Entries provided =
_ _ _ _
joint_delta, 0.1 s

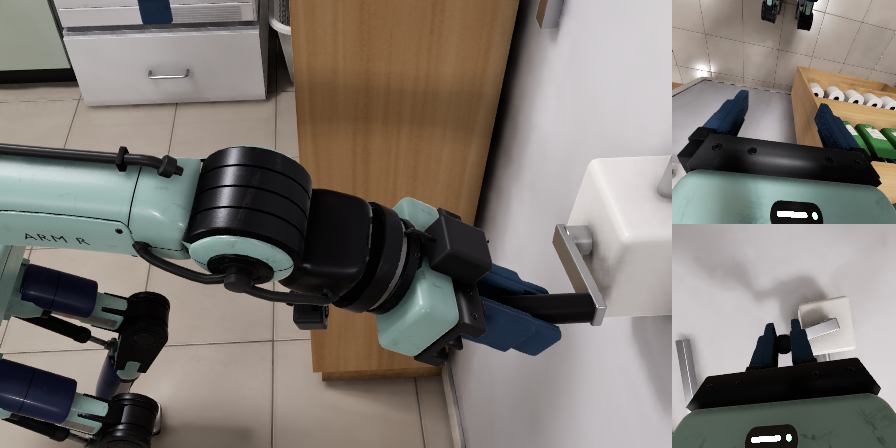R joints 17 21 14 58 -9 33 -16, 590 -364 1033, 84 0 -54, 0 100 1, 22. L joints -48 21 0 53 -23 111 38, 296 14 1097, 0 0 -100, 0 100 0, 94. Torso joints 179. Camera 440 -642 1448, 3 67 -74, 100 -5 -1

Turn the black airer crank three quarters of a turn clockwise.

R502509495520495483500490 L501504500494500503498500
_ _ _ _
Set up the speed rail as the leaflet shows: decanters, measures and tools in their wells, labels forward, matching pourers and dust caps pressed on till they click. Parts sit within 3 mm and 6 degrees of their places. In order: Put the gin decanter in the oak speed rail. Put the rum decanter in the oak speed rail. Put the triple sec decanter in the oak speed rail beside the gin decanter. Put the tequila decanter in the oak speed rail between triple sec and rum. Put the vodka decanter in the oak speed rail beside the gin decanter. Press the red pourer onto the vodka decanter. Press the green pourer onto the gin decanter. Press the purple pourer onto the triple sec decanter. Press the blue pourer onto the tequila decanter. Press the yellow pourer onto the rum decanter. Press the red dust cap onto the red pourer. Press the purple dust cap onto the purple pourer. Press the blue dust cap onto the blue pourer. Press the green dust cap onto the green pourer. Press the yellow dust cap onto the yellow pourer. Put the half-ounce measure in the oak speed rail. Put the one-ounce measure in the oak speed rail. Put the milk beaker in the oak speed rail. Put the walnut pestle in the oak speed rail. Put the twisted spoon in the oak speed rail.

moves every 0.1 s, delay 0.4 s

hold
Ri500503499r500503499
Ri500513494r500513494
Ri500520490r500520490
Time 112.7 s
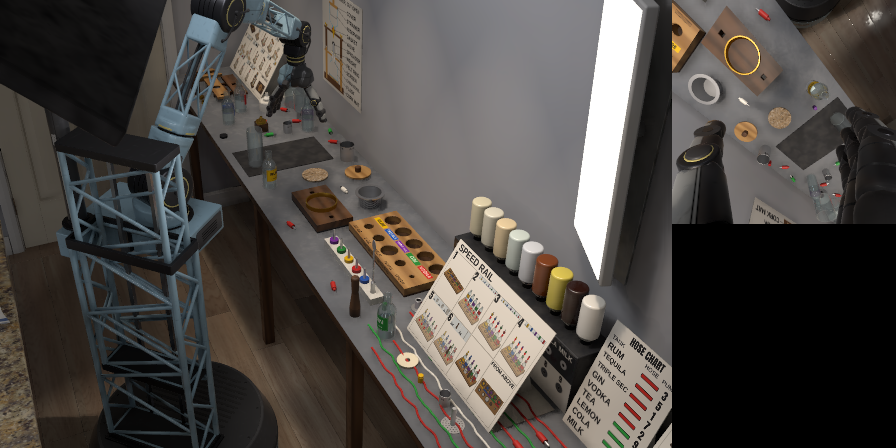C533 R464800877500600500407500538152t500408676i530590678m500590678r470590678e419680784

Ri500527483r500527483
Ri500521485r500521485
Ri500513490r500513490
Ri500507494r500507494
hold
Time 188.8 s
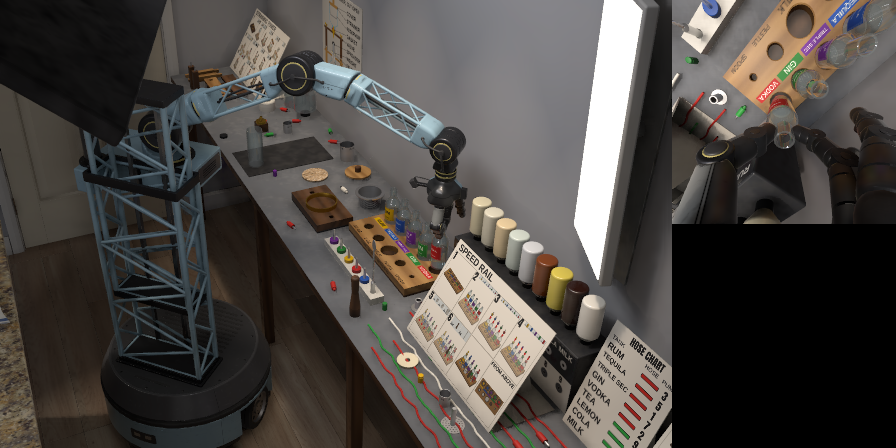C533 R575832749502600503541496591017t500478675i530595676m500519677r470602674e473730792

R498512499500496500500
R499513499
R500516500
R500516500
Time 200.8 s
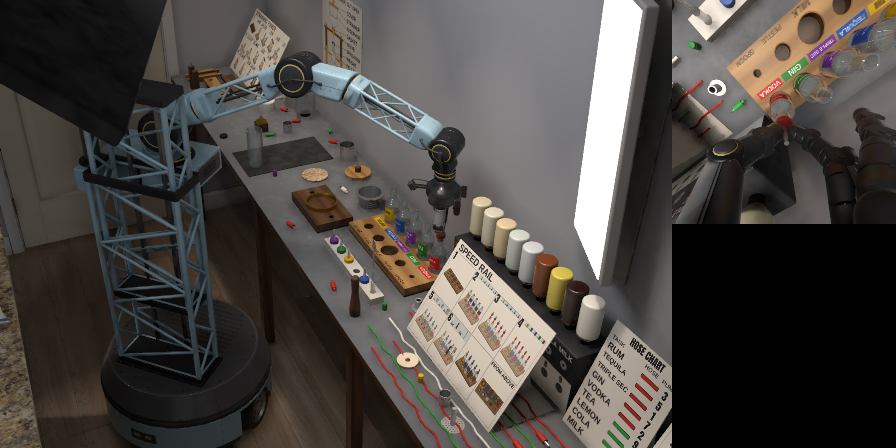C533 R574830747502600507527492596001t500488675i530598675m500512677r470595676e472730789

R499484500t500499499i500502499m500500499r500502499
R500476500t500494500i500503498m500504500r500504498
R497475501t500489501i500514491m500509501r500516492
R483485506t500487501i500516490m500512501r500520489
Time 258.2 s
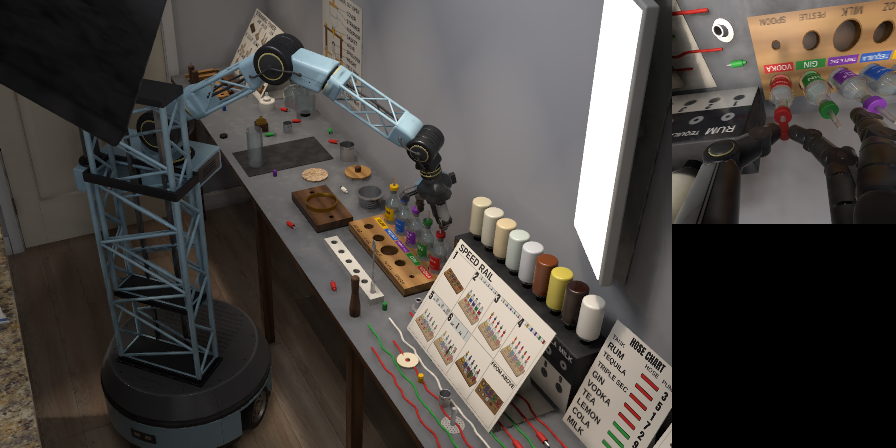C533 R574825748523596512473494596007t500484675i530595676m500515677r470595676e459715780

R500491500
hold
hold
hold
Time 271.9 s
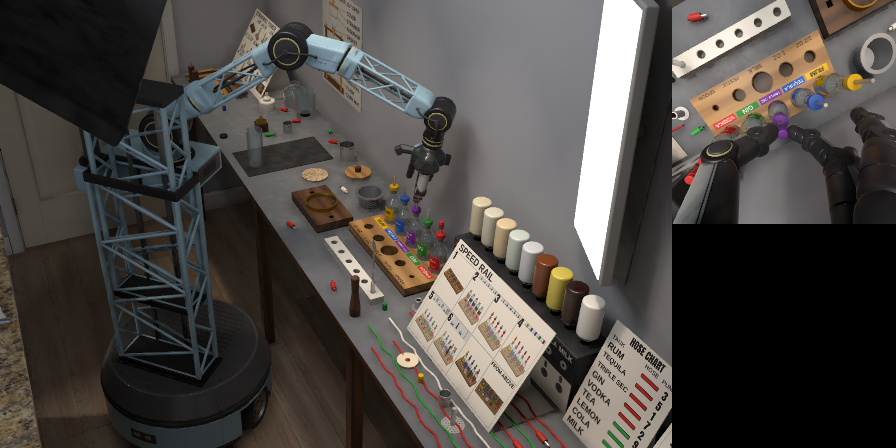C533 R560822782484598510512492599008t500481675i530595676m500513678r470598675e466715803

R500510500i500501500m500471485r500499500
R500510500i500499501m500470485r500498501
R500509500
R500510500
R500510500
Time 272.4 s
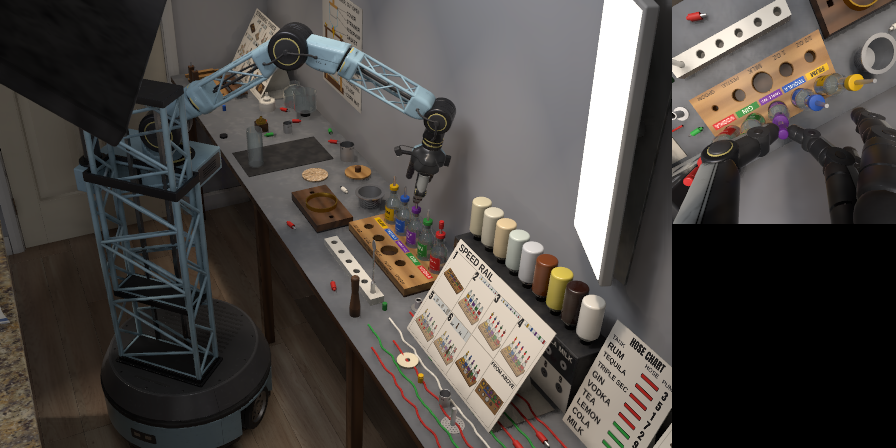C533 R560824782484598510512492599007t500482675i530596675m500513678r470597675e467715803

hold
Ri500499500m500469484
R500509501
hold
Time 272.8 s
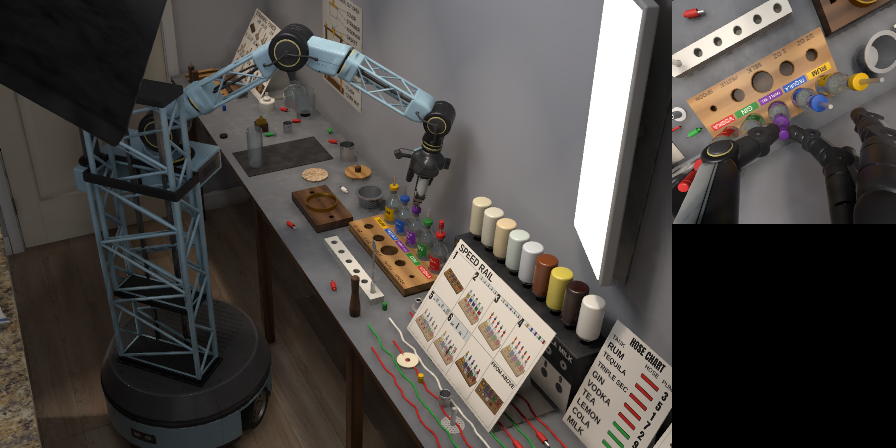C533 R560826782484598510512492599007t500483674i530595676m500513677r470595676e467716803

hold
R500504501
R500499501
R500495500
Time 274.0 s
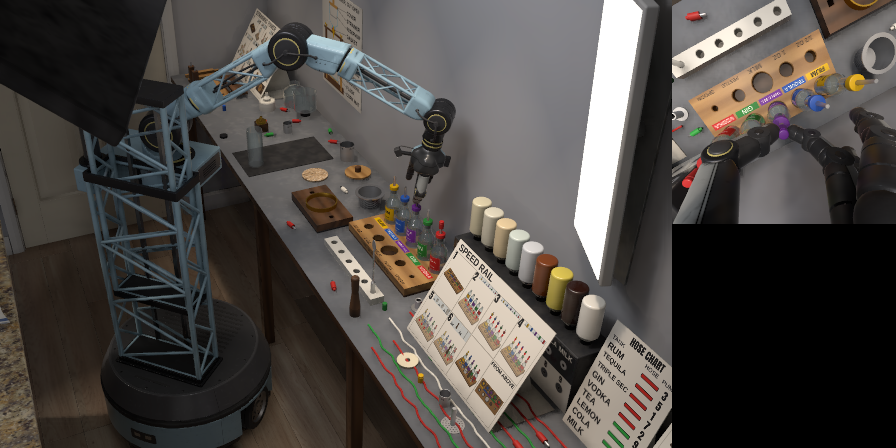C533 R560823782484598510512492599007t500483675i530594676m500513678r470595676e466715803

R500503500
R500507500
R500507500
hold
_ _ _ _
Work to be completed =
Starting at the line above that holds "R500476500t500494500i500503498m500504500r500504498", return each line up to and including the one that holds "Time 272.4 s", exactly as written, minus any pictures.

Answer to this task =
R500476500t500494500i500503498m500504500r500504498
R497475501t500489501i500514491m500509501r500516492
R483485506t500487501i500516490m500512501r500520489
Time 258.2 s
C533 R574825748523596512473494596007t500484675i530595676m500515677r470595676e459715780

R500491500
hold
hold
hold
Time 271.9 s
C533 R560822782484598510512492599008t500481675i530595676m500513678r470598675e466715803

R500510500i500501500m500471485r500499500
R500510500i500499501m500470485r500498501
R500509500
R500510500
R500510500
Time 272.4 s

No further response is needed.